Compelling field and geochemical evidence summarized here indicates that the three largest East Bull Lake suite intrusions, the East Bull Lake, Agnew Lake, and River Valley intrusions, crystallized from similar, low Ti, high Al tholeiitic parent magmas that originated in deeper, more basic chambers. It is proposed that the primary magmas for the East Bull Lake suite intrusions were second-stage melts derived from a sublithospheric depleted mantle source that had been modified by Neoarchean subduction and accretion events.
Most of the petrological characteristics of the East Bull Lake suite intrusions reflect plagioclase-dominated fractional crystallization that generated a pronounced Fe enrichment trend in the residual magmas. Orthopyroxene is the high-temperature pyroxene and occurs as a cumulus phase through most of the stratigraphy of each intrusion of the suite. Local olivine-rich cumulates, present in all of the major East Bull Lake suite plutons, in some instances appear to be comagmatic with associated plagioclase-rich cumulates. A distinctive marginal facies, comprising brecciated and locally thermally recrystallized and/or partially melted footwall rocks, is a common feature of the East Bull Lake suite plutons and indicates that a high-energy flow regime existed during the initial stages of emplacement. This marginal unit typically grades into a heterolithic, inclusion-rich gabbronorite that contains erratically distributed mafic autoliths and footwall-derived xenoliths. Chemical contamination of the mineralized matrix of these inclusion- bearing rocks can be extreme at a local scale. The inclusion-rich zone is overlain by a thick interval of undifferentiated, plagioclase-rich cumulates that locally display spectacular glomerocrystic textures. Rhythmically and irregularly, modally layered leucogabbronorite and gabbronorite make up much of the middle parts of the stratigraphy. Massive to crudely layered ferrogabbro and ferrosyenite only occur in the uppermost part of the Agnew Lake intrusion. Varitextured gabbro and pegmatitic gabbro occur as irregular layers and local veins and pods throughout the stratigraphy.
The East Bull Lake suite is currently being explored for contact-type platinum-group element (PGE)-Cu-Ni mineralization that has a clear spatial association with orthopyroxene-rich cumulates which are otherwise poorly represented in these intrusions. Disseminated PGE- and Cu-rich sulfide mineralization is concentrated within the inclusion-bearing zones but extends upward into overlying plagioclase cumulates and appears to have collected along the lower margins of these intrusions through the combined action of vigorous convection of the resident magma and downward percolation of dense, mafic residual liquid.
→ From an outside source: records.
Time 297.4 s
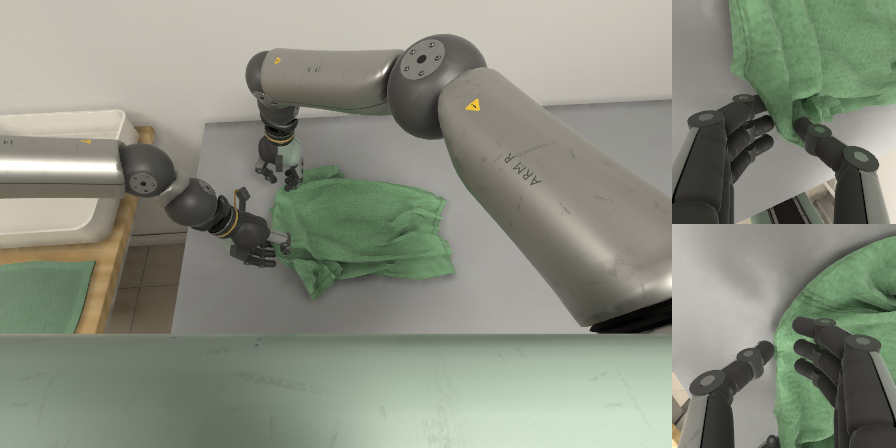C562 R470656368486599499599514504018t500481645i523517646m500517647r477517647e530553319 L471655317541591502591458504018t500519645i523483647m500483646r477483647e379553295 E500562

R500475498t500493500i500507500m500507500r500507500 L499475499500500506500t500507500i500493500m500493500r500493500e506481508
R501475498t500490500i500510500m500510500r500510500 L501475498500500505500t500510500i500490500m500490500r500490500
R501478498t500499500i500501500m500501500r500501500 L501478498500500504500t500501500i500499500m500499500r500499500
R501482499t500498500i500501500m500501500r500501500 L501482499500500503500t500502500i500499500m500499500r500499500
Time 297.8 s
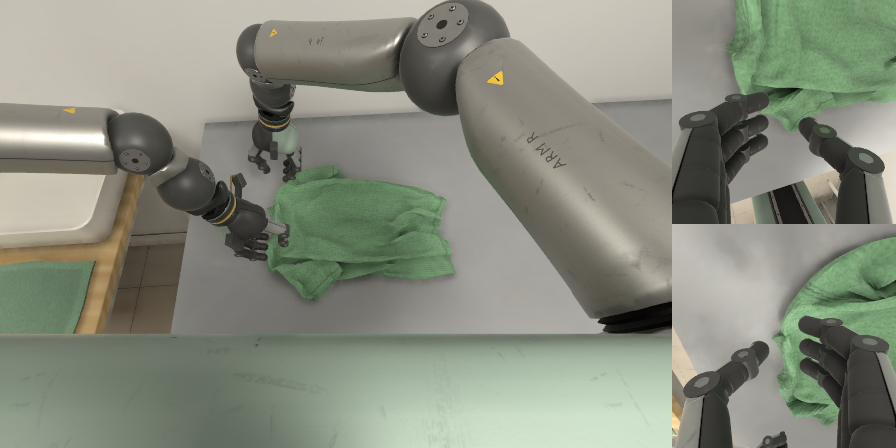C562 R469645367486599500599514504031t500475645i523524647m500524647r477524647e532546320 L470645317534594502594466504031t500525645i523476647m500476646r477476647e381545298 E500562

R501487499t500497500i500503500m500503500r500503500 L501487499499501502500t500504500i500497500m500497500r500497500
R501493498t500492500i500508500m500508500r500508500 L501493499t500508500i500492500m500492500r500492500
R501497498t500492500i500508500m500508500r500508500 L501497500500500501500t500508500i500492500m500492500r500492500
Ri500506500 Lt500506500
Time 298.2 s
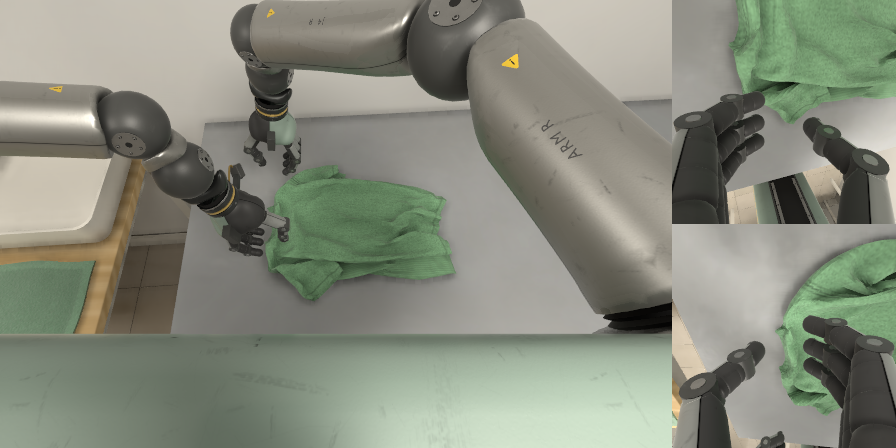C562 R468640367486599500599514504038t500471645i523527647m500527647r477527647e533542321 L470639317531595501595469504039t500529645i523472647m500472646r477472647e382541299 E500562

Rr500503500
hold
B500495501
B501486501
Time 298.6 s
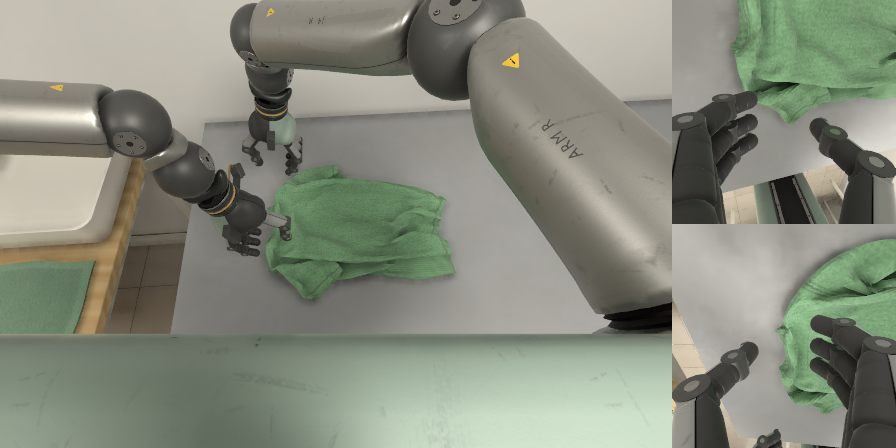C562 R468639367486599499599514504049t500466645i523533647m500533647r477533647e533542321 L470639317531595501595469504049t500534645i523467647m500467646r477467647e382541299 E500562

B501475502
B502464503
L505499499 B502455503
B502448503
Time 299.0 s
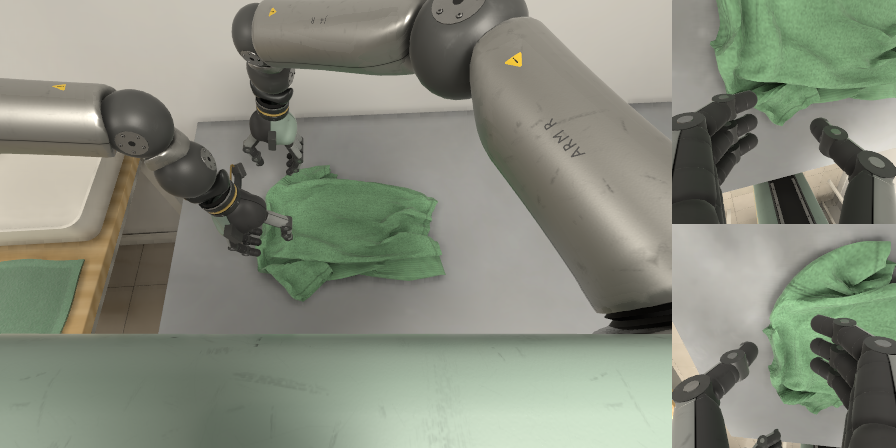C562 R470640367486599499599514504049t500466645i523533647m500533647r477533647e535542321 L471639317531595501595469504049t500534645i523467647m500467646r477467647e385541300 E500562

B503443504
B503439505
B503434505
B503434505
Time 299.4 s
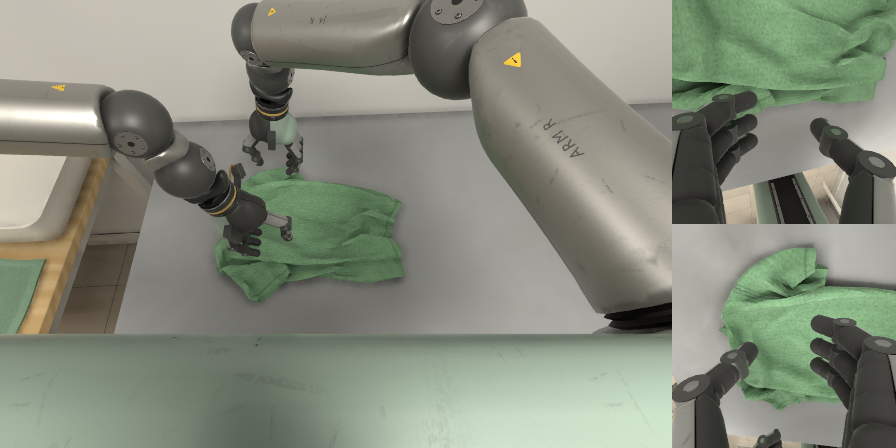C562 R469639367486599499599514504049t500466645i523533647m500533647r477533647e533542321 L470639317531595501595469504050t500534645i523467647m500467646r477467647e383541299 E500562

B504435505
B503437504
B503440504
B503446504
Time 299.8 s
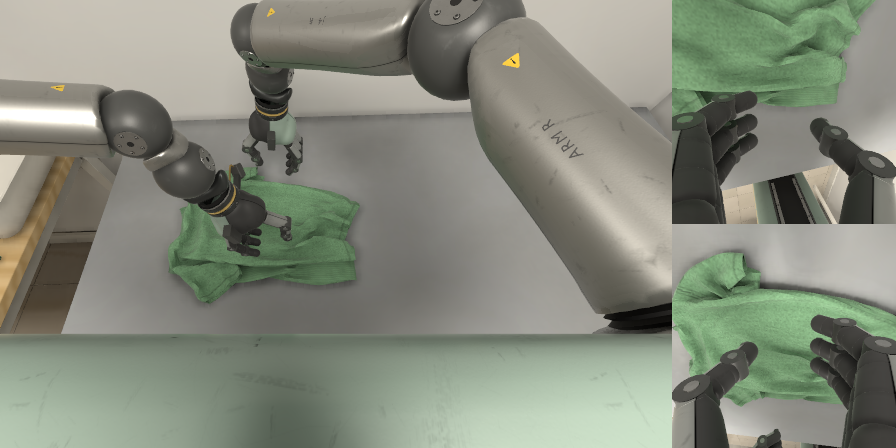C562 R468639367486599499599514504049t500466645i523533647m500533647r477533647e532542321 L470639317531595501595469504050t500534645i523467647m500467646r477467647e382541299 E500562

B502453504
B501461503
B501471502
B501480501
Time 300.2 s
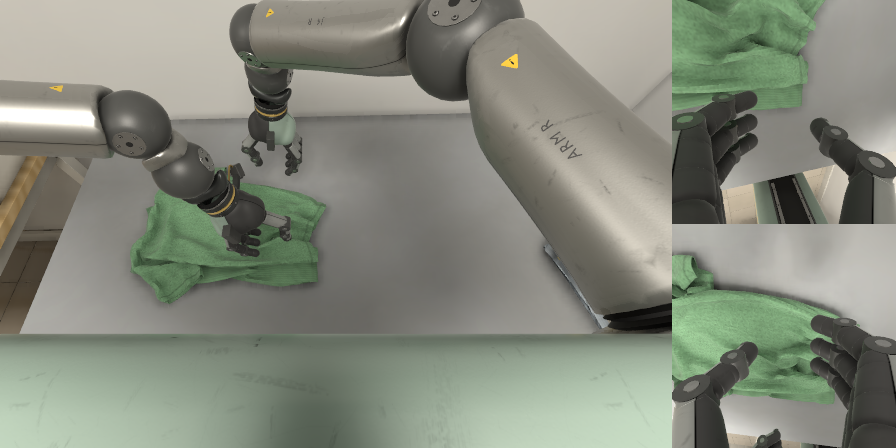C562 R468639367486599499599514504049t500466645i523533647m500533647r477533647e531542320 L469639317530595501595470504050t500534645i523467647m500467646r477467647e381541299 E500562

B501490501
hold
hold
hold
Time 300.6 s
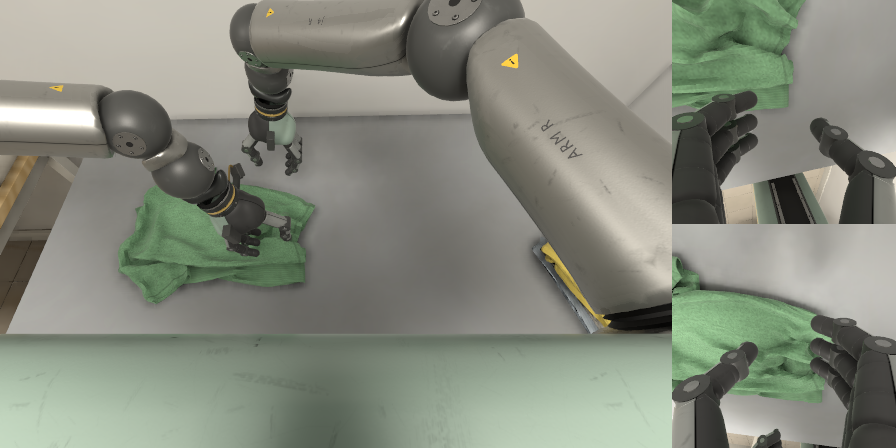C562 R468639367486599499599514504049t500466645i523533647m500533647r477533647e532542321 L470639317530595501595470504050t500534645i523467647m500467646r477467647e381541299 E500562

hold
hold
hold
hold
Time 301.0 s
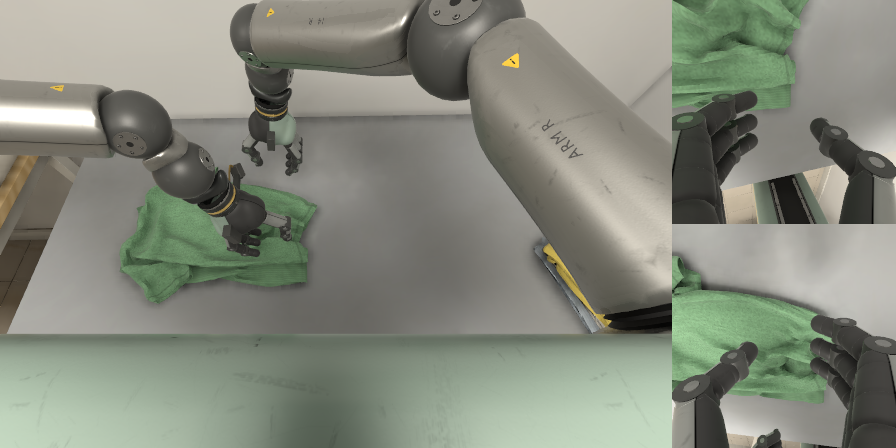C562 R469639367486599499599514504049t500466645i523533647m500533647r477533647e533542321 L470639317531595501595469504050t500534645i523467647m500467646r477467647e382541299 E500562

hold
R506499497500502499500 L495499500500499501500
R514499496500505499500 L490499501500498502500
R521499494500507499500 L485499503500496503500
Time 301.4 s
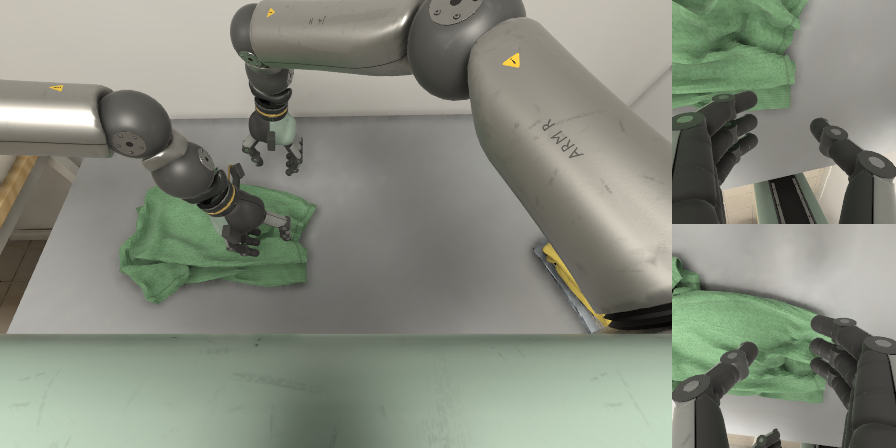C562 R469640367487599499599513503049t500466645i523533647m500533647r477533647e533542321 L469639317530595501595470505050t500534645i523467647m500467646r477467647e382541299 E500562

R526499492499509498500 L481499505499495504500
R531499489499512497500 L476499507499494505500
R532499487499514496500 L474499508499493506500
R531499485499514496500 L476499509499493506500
The resultant narrow zones of sulfide mineralization were thus derived from a much larger volume of parent magma. Feeder dikes to the mineralized parts of the intrusions appear to have been saturated in sulfide upon emplacement and had relatively high background PGE contents compared to those for other known magmatic PGE deposits; however, the economic potential of the contact-type mineralization hinges on the efficacy of the physical concentration process, which upgraded the metal content and size of the original sulfide particles inside the magma chambers. Based on the proposed basal accumulation model, the best prospective mineralization is most likely to occur in embayments along the sidewall and floor of the intrusions.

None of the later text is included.